FMLA 2019-3-A responds to an employee’s question about whether an employer may delay designating leave as FMLA leave if the delay complies with a collective bargaining agreement (CBA) and the employee prefers the designation be delayed. According to the letter, the employees are subject to CBAs that allow them to delay taking FMLA leave until after CBA-protected paid leave is exhausted.

After the issuance of WHD Opinion Letter FMLA 2019-1-A in March 2019, however, the employer changed its leave policy to require employees to take CBA-protected leave concurrently with FMLA leave.  The employee questioned the appropriateness of this policy when an employee prefers to delay designating FMLA leave and is concerned that designating the leave as FMLA leave may negatively impact the employee’s seniority status under the CBA and state rules.

In response, the letter reiterates WHD Opinion Letter FMLA 2019-1-A, which indicated that neither the employee nor the employer may decline or delay FMLA protection for FMLA-qualifying leave.  Additionally, if an employer provides for the accrual of seniority when employees utilize paid leave pursuant to a CBA and/or other policies, it must permit employees to accrue seniority when they are substituting FMLA leave for paid leave.

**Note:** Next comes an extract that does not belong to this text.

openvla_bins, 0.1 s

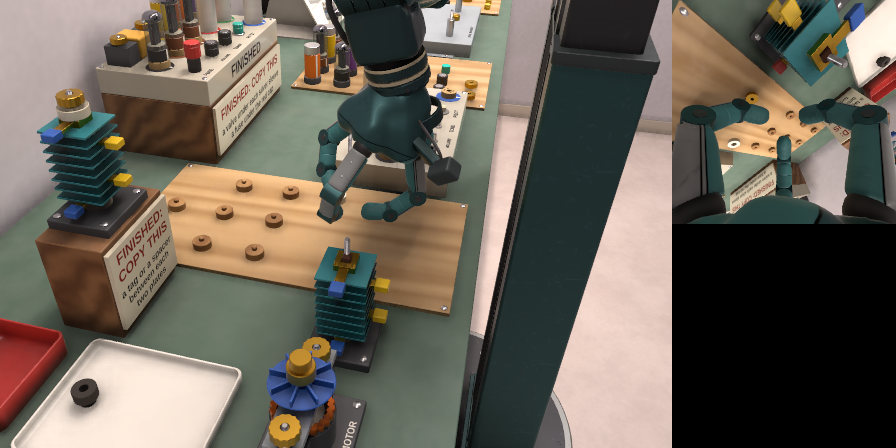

As indicated in a previous NAE article, the WHD Opinion Letter FMLA 2019-1-A acknowledged that it is at odds with a 2014 Ninth Circuit opinion, Escriba v. Foster Poultry Farms, Inc., in which the Court held that an employee may use non-FMLA leave for an FMLA-qualifying reason and decline to use FMLA leave in order to preserve FMLA leave for future use.  Because Nevada is part of the Ninth Circuit, Nevada employers should continue to follow Escriba, but it is always a good idea to proceed with caution and consult legal counsel when confronting this situation.